Предоставляем читателям судить о чувствах, волновавших М. Брадиса, жену его и их няню, когда они узнали впоследствии о том, кто посетил их скромное обиталище и оценил результаты трудов, положенных ими на обработку этого клочка неблагодарной почвы. Оценка эта выразилась пожалованием от имени Его Императорского Величества учителю Модесту Брадису пятисот рублей".

XXXIV

Самодержавие и русский язык

"Во дни сомнений, во дни тягостных раздумий о судьбах моей родины, -- ты один мне поддержка и опора, о великий, могучий, правдивый и свободный русский язык! Не будь тебя -- как не впасть в отчаяние при виде всего, что совершается дома? Но нельзя верить, чтобы такой язык не был дан великому народу!"

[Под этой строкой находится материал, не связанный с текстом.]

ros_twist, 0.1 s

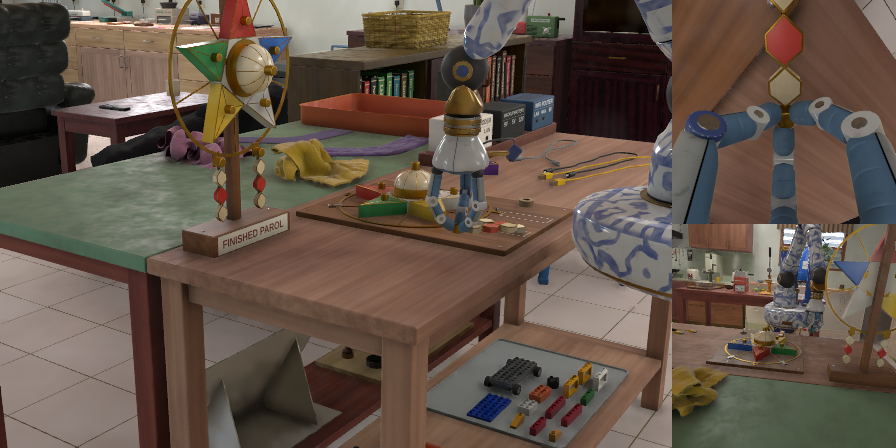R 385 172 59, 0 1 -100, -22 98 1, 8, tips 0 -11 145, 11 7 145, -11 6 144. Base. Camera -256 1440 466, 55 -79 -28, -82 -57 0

Такое завещание оставил И. С. Тургенев своим соотечественникам в виде последнего "Стихотворения в прозе".

Громадное всемирно-историческое значение русского литературного языка как государственного языка и одного из главных объединяющих элементов Российской империи -- вне всякого сомнения.

Финляндский генерал-губернатор, генерал-адъютант Бобриков так определил в 1903 году в Финляндском сенате политическое значение русского языка:

"Русский язык есть духовное знамя Империи и первейшее условие внутреннего объединения всех составных ее частей; он есть выражение жизненности русского народа и его государственности".

Но есть ли связь между русским самодержавием и русским языком? Полная и очевидная.

Русское самодержавие обеспечивает существование России для русских -- конечно, не в смысле угнетения инородцев, а в смысле незыблемости русского государственного строя, почетного положения русской народности на всем пространстве Империи, признания Православной Церкви господствующей, нимало не исключающего широкой веротерпимости, и, наконец, признания русского языка языком государственным.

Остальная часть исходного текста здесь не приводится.